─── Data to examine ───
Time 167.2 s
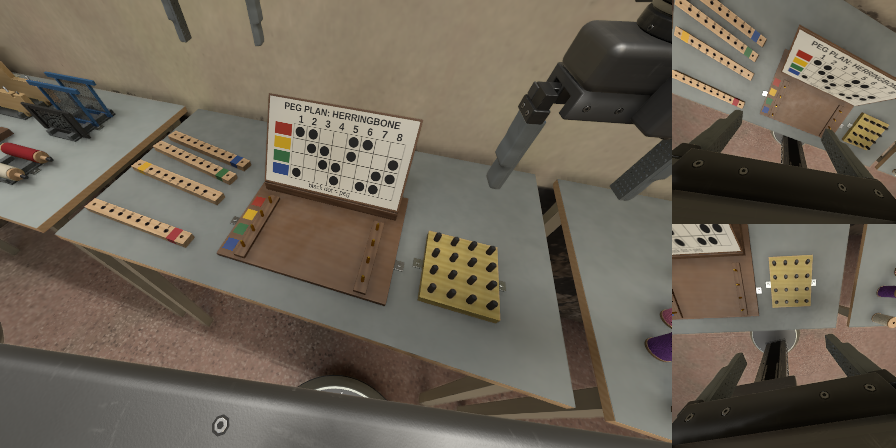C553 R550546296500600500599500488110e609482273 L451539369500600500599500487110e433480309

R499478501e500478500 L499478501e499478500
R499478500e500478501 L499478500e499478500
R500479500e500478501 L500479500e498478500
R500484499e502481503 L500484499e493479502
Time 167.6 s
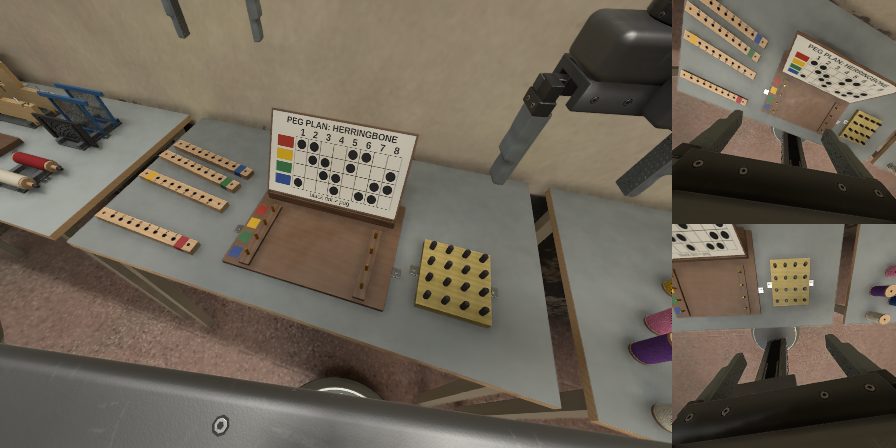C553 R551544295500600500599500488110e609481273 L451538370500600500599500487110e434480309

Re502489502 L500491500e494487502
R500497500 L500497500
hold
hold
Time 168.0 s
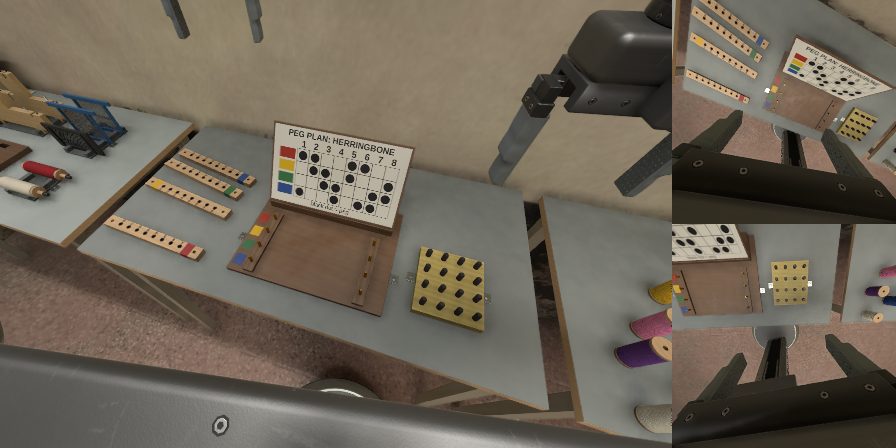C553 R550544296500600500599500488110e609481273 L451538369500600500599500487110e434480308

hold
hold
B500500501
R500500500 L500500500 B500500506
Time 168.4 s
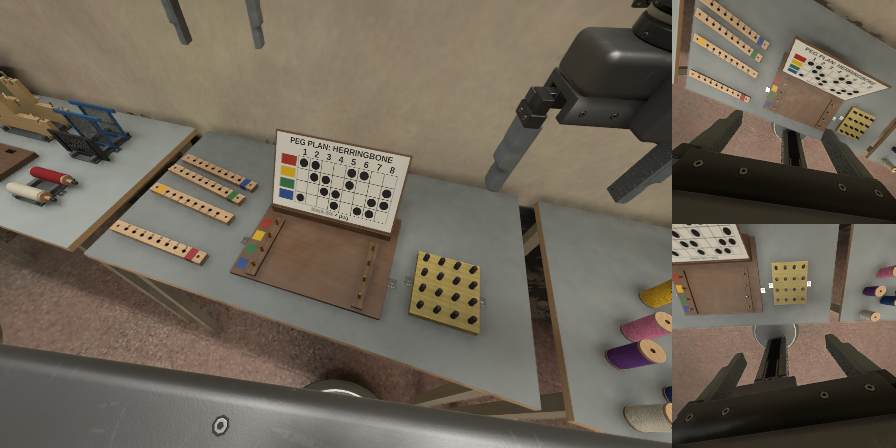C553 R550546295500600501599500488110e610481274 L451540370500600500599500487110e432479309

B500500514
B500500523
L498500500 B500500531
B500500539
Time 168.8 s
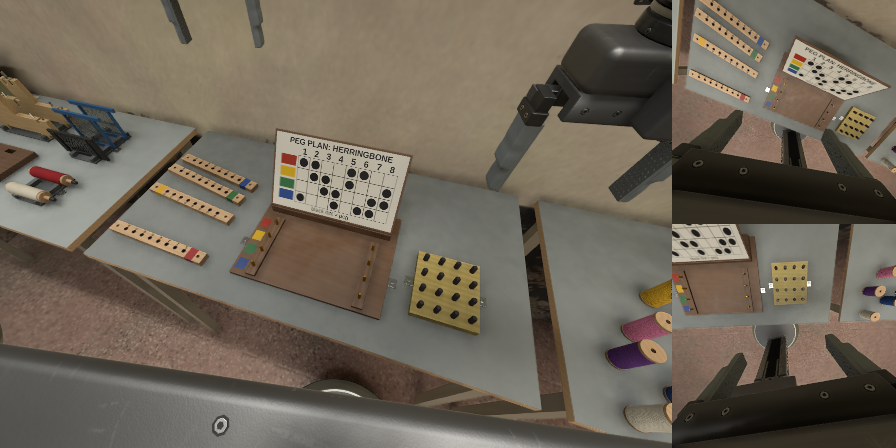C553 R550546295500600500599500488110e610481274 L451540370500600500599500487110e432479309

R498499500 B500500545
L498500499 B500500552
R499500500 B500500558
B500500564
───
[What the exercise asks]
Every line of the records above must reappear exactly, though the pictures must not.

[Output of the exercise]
Time 167.2 s
C553 R550546296500600500599500488110e609482273 L451539369500600500599500487110e433480309

R499478501e500478500 L499478501e499478500
R499478500e500478501 L499478500e499478500
R500479500e500478501 L500479500e498478500
R500484499e502481503 L500484499e493479502
Time 167.6 s
C553 R551544295500600500599500488110e609481273 L451538370500600500599500487110e434480309

Re502489502 L500491500e494487502
R500497500 L500497500
hold
hold
Time 168.0 s
C553 R550544296500600500599500488110e609481273 L451538369500600500599500487110e434480308

hold
hold
B500500501
R500500500 L500500500 B500500506
Time 168.4 s
C553 R550546295500600501599500488110e610481274 L451540370500600500599500487110e432479309

B500500514
B500500523
L498500500 B500500531
B500500539
Time 168.8 s
C553 R550546295500600500599500488110e610481274 L451540370500600500599500487110e432479309

R498499500 B500500545
L498500499 B500500552
R499500500 B500500558
B500500564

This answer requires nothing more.